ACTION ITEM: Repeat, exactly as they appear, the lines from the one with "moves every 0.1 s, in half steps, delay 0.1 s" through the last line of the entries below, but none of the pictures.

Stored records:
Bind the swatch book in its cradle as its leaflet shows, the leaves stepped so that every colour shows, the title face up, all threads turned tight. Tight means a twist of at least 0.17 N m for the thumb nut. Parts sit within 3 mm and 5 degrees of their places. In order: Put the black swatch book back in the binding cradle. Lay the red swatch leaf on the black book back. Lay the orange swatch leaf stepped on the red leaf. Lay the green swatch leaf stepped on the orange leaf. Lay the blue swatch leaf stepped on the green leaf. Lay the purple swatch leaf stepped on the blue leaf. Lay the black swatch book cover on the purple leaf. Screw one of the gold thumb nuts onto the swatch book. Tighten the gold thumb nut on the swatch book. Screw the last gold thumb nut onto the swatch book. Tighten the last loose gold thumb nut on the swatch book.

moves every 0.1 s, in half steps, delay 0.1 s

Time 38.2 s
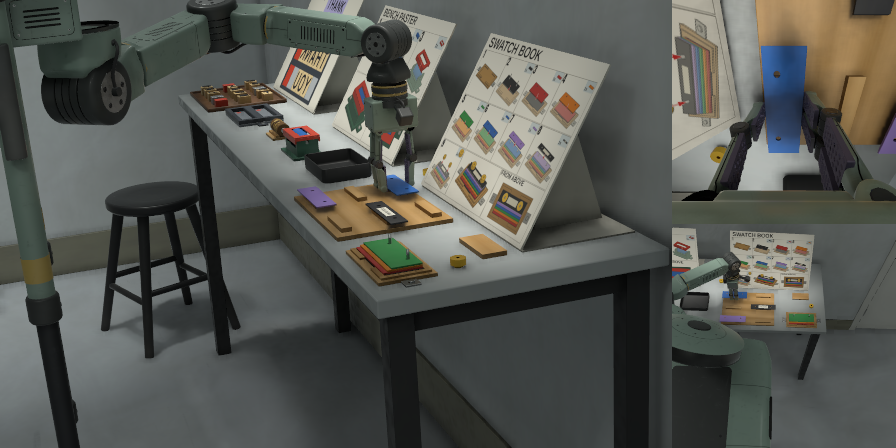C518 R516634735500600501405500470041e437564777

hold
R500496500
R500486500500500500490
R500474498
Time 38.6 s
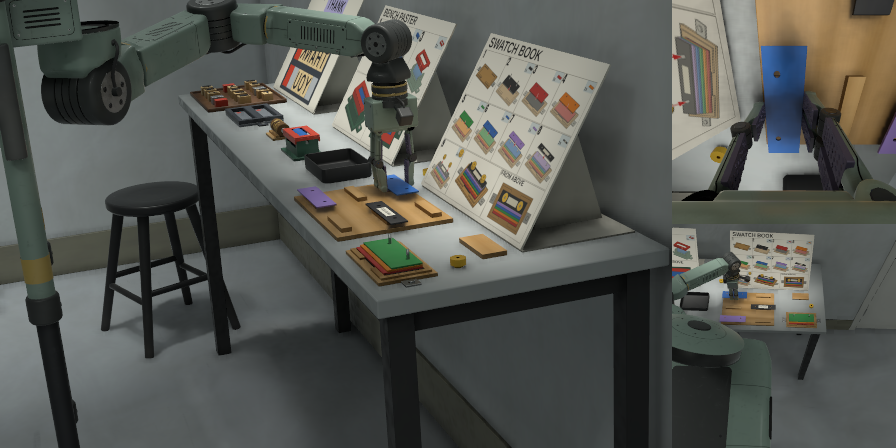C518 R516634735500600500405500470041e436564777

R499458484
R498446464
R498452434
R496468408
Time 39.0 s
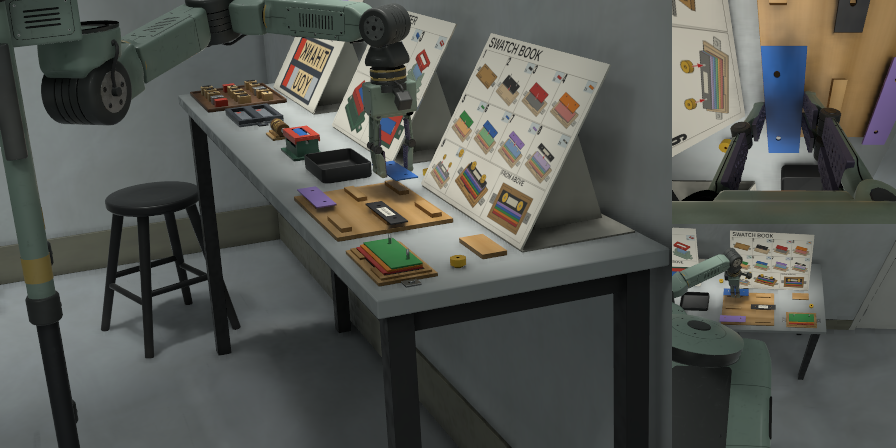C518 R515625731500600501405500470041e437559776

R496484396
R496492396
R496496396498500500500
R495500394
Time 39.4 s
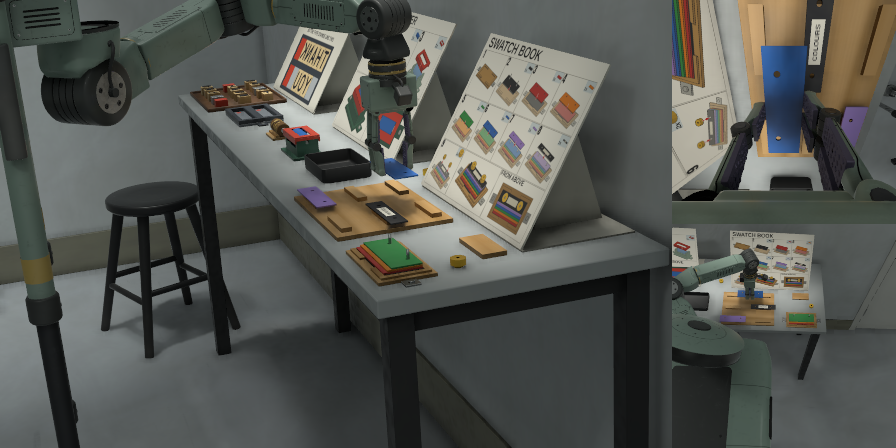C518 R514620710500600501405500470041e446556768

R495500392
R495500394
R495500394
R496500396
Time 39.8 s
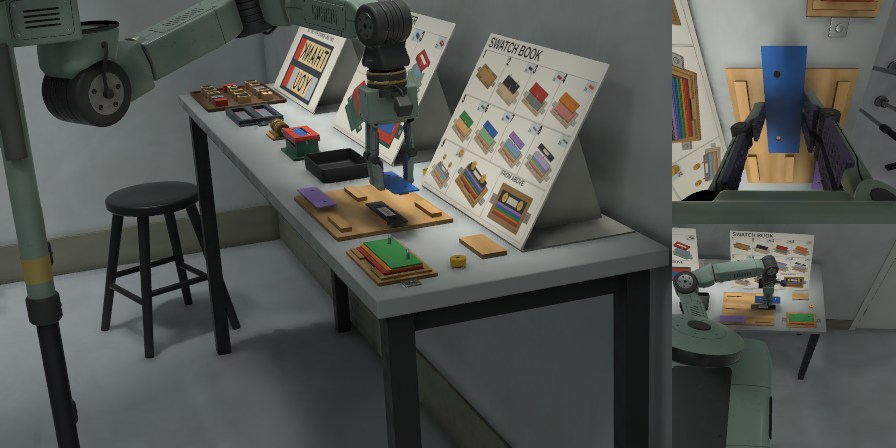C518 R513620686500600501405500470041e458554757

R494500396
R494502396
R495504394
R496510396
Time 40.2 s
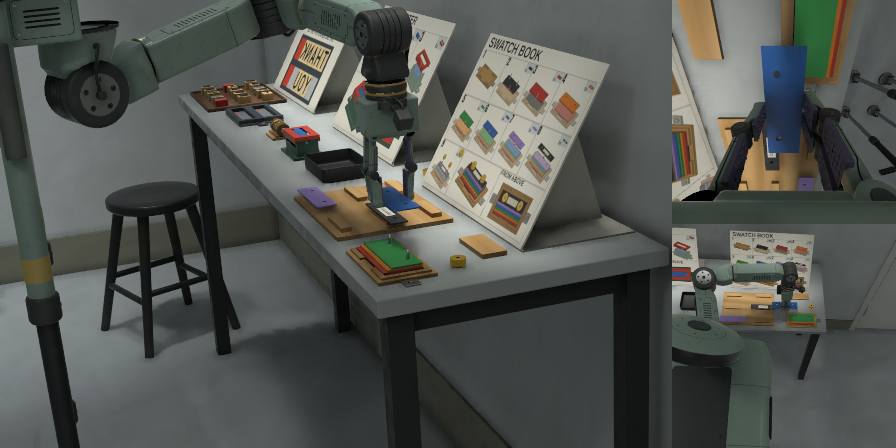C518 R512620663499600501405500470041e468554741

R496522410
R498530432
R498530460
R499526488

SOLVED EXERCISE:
moves every 0.1 s, in half steps, delay 0.1 s

Time 38.2 s
C518 R516634735500600501405500470041e437564777

hold
R500496500
R500486500500500500490
R500474498
Time 38.6 s
C518 R516634735500600500405500470041e436564777

R499458484
R498446464
R498452434
R496468408
Time 39.0 s
C518 R515625731500600501405500470041e437559776

R496484396
R496492396
R496496396498500500500
R495500394
Time 39.4 s
C518 R514620710500600501405500470041e446556768

R495500392
R495500394
R495500394
R496500396
Time 39.8 s
C518 R513620686500600501405500470041e458554757

R494500396
R494502396
R495504394
R496510396
Time 40.2 s
C518 R512620663499600501405500470041e468554741

R496522410
R498530432
R498530460
R499526488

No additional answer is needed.